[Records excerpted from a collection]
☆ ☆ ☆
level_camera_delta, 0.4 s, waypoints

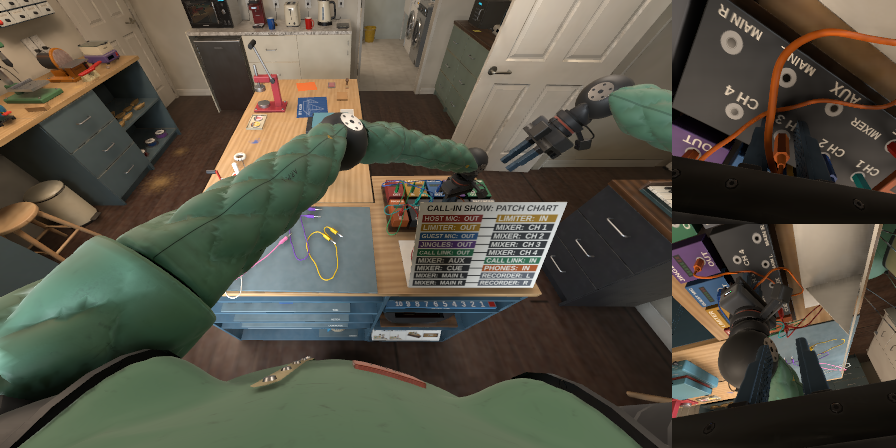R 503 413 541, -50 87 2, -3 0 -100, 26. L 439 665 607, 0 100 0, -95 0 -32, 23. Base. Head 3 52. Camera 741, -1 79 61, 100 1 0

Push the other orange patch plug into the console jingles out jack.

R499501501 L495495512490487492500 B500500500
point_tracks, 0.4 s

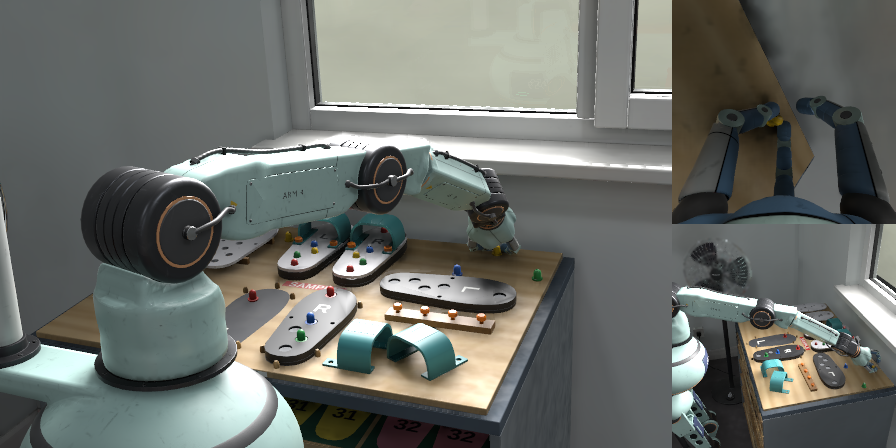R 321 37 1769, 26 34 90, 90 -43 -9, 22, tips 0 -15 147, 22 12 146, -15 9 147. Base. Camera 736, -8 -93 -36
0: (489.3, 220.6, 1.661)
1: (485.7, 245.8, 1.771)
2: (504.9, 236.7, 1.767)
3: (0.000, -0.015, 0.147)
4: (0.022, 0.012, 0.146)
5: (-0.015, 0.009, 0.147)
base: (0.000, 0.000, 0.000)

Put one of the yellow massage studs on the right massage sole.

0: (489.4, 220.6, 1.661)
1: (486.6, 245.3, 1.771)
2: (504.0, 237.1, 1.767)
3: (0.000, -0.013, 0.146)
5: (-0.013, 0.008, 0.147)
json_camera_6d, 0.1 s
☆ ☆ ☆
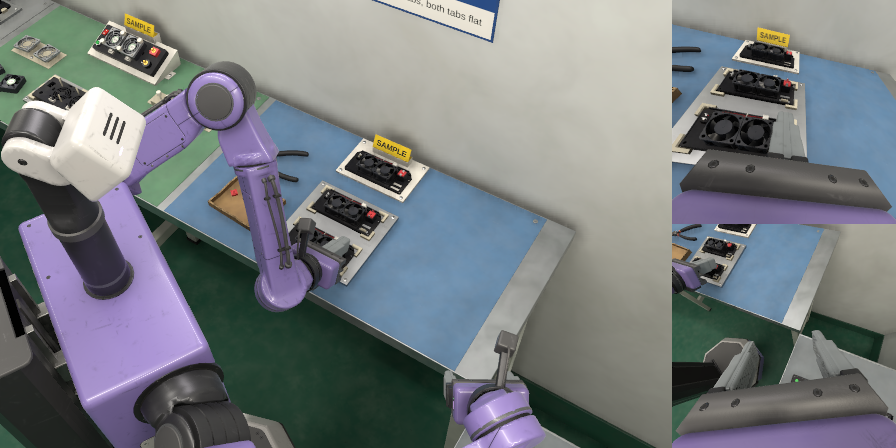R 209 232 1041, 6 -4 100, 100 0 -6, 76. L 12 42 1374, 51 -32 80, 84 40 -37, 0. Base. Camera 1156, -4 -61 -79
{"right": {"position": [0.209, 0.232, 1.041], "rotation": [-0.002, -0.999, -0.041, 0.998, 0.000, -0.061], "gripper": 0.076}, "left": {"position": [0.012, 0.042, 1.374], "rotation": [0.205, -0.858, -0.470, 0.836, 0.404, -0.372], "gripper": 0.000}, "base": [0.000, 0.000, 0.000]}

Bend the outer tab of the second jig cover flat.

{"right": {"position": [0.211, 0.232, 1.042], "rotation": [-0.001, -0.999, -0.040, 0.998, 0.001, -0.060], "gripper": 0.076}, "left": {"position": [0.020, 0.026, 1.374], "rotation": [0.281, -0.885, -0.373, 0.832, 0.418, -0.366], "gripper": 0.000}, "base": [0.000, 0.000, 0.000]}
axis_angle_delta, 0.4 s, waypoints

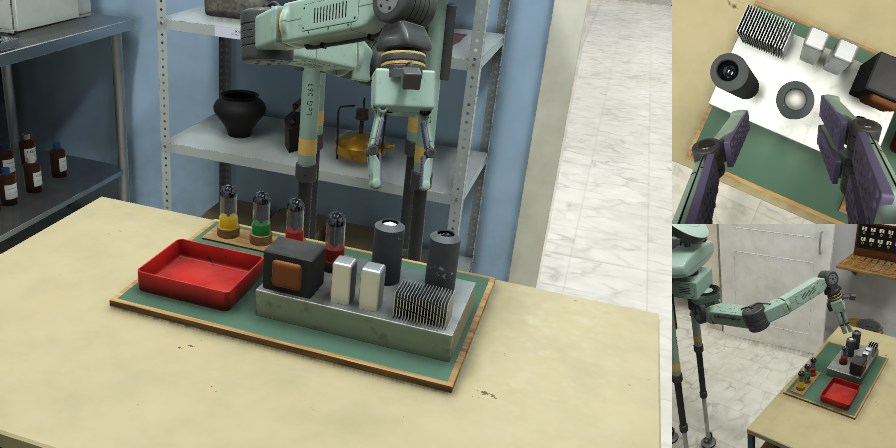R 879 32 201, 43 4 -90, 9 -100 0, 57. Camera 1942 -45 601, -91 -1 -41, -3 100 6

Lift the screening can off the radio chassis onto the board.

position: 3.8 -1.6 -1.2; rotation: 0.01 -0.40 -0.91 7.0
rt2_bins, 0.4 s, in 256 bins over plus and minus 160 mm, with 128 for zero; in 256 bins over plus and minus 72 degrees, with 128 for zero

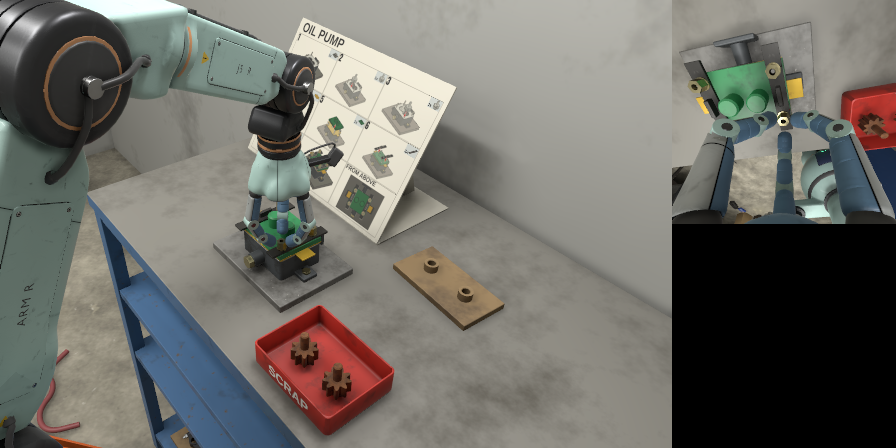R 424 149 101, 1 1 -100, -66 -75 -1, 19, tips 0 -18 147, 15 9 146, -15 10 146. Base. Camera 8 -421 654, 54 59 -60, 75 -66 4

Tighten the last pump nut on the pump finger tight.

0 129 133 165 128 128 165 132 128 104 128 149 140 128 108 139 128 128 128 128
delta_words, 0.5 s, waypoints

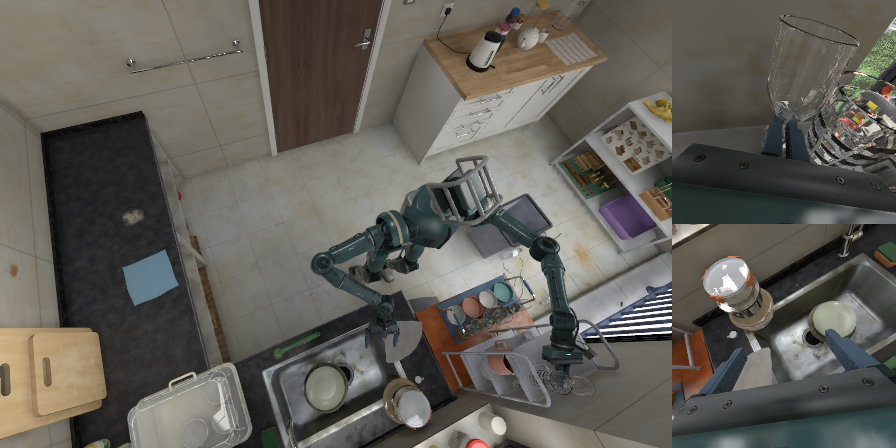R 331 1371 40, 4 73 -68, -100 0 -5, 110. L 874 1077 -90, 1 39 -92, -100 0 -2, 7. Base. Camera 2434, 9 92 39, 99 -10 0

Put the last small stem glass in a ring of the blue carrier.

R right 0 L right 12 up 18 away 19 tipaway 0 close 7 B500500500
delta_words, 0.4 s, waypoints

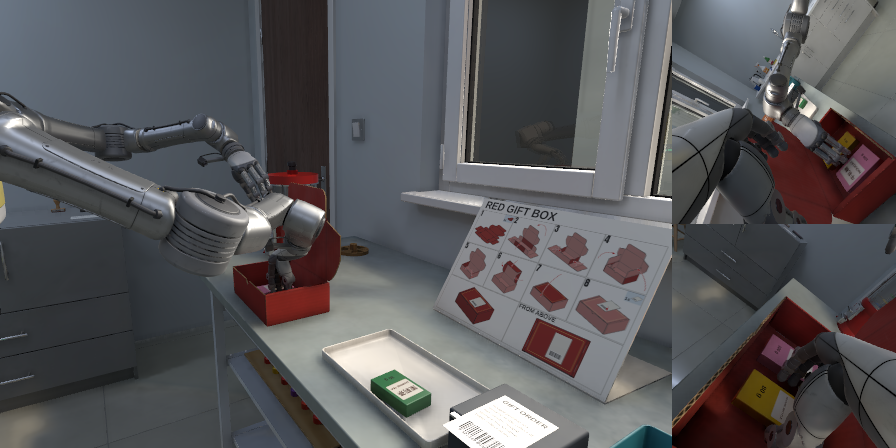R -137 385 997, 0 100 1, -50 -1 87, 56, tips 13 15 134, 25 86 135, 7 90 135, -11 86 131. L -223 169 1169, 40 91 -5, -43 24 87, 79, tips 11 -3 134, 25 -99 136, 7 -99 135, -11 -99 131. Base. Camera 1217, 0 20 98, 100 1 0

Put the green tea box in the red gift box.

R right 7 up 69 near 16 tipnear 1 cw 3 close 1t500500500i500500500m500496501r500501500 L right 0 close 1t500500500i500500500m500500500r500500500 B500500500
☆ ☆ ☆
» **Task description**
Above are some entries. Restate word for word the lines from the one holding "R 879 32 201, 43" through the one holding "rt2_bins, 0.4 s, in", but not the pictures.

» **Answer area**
R 879 32 201, 43 4 -90, 9 -100 0, 57. Camera 1942 -45 601, -91 -1 -41, -3 100 6

Lift the screening can off the radio chassis onto the board.

position: 3.8 -1.6 -1.2; rotation: 0.01 -0.40 -0.91 7.0
rt2_bins, 0.4 s, in 256 bins over plus and minus 160 mm, with 128 for zero; in 256 bins over plus and minus 72 degrees, with 128 for zero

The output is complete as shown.